Three, common error cases

3.1 Last_Errno - 1032

1. Specific error

root@mysql57 17:17:  [(none)]> show slave status\G
*************************** 1. row ***************************
               Slave_IO_State: Waiting for master to send event
              Master_Log_File: binlog.000006
          Read_Master_Log_Pos: 230
               Relay_Log_File: relaylog.000002
                Relay_Log_Pos: 2024
        Relay_Master_Log_File: binlog.000005
             Slave_IO_Running: Yes
            Slave_SQL_Running: No
          Exec_Master_Log_Pos: 1905
              Relay_Log_Space: 3518
               Last_SQL_Errno: 1032
               Last_SQL_Error: Could not execute Update_rows event on table db1.t1; Unknown error 1032, Error_code: 1032; handler error HA_ERR_KEY_NOT_FOUND; the event's master log binlog.000005, end_log_pos 2126
             Master_Server_Id: 33061
                  Master_UUID: 1d24c492-83eb-11ea-86cd-000c2913f5b2
             Master_Info_File: mysql.slave_master_info
           Retrieved_Gtid_Set: 1d24c492-83eb-11ea-86cd-000c2913f5b2:5-12
            Executed_Gtid_Set: 1d24c492-83eb-11ea-86cd-000c2913f5b2:1-11,
346cd00d-8ea9-41b7-8fea-67a6a483470f:1-24,
66c8918d-83eb-11ea-9d7d-000c29242ae2:1-2
                Auto_Position: 1
1 row in set (0.00 sec)

2. Troubleshooting

From Last_SQL_Errno and Last_SQL_Error, we can see that the interruption of the master-slave replication is due to the inability to perform an UPDATE operation, so we first need to find the corresponding UPDATE specific statement based on the master-slave replication and the BINLOG FILE of the error message and the POSITION location information.

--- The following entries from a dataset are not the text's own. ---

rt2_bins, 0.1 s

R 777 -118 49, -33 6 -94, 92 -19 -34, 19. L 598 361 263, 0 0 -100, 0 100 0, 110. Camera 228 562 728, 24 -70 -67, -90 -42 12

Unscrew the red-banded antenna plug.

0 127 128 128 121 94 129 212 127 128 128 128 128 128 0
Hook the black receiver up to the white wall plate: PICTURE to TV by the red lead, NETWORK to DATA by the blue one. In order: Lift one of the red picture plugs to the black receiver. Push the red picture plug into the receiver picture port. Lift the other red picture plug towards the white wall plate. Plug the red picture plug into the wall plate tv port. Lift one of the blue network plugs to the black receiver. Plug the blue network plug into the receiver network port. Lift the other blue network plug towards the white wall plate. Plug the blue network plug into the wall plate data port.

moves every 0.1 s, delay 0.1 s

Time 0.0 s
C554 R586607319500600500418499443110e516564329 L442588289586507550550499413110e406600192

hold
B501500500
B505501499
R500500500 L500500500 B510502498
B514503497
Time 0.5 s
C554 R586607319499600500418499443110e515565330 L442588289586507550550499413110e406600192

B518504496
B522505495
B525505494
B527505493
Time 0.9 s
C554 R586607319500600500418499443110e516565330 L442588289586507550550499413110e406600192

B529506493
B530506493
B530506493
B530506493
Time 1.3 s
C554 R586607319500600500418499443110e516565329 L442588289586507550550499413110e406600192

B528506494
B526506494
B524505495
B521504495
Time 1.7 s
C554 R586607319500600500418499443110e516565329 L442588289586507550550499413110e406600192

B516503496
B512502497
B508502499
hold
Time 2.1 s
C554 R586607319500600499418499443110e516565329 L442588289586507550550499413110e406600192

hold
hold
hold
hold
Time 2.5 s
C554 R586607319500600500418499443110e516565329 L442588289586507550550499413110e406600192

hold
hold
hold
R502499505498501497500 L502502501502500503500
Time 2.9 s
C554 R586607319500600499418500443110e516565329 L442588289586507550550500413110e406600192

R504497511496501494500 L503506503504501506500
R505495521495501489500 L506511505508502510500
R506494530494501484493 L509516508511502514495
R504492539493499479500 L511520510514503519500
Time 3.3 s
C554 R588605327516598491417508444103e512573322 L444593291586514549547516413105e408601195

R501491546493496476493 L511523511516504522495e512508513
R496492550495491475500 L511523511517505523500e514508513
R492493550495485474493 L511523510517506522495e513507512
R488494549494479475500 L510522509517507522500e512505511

And check the specific reasons in the database that caused the execution of the statement to report an error.

1) Locate the problem SQL

According to the information provided by the master-slave replication error, we have two methods to locate the specific slow SQL. The first method is to find the corresponding SQL through the location in the master log directory based on the information provided by Relay_Master_Log_File, Exec_Master_Log_Pos, and Last_SQL_Error; the second method is to find the corresponding SQL through the location in the slave log directory based on Relay_Log_File and Relay_Log_Pos.

# 通master寻找问题SQL
# /usr/local/mysql57/bin/mysqlbinlog -vv binlog.000005 --start-position=1905 --stop-position=2126
### UPDATE `db1`.`t1`
### WHERE
###   @1=1 /* INT meta=0 nullable=0 is_null=0 */
###   @2=NULL /* VARSTRING(80) meta=80 nullable=1 is_null=1 */
###   @3=NULL /* INT meta=0 nullable=1 is_null=1 */
### SET
###   @1=1 /* INT meta=0 nullable=0 is_null=0 */
###   @2='cc' /* VARSTRING(80) meta=80 nullable=1 is_null=0 */
###   @3=23 /* INT meta=0 nullable=1 is_null=0 */

2) View the table data of the specific table error on the slave side of the replication error report, you can find that the record updated by the update statement does not exist in the slave at all, which causes the update operation to report an error. If the slave reports an error related to this type, it is generally due to the inconsistency of the master-slave data, which causes the binlog of the master library to be transmitted to the slave library, and the corresponding record cannot be matched when the slave library is applied and an error is reported.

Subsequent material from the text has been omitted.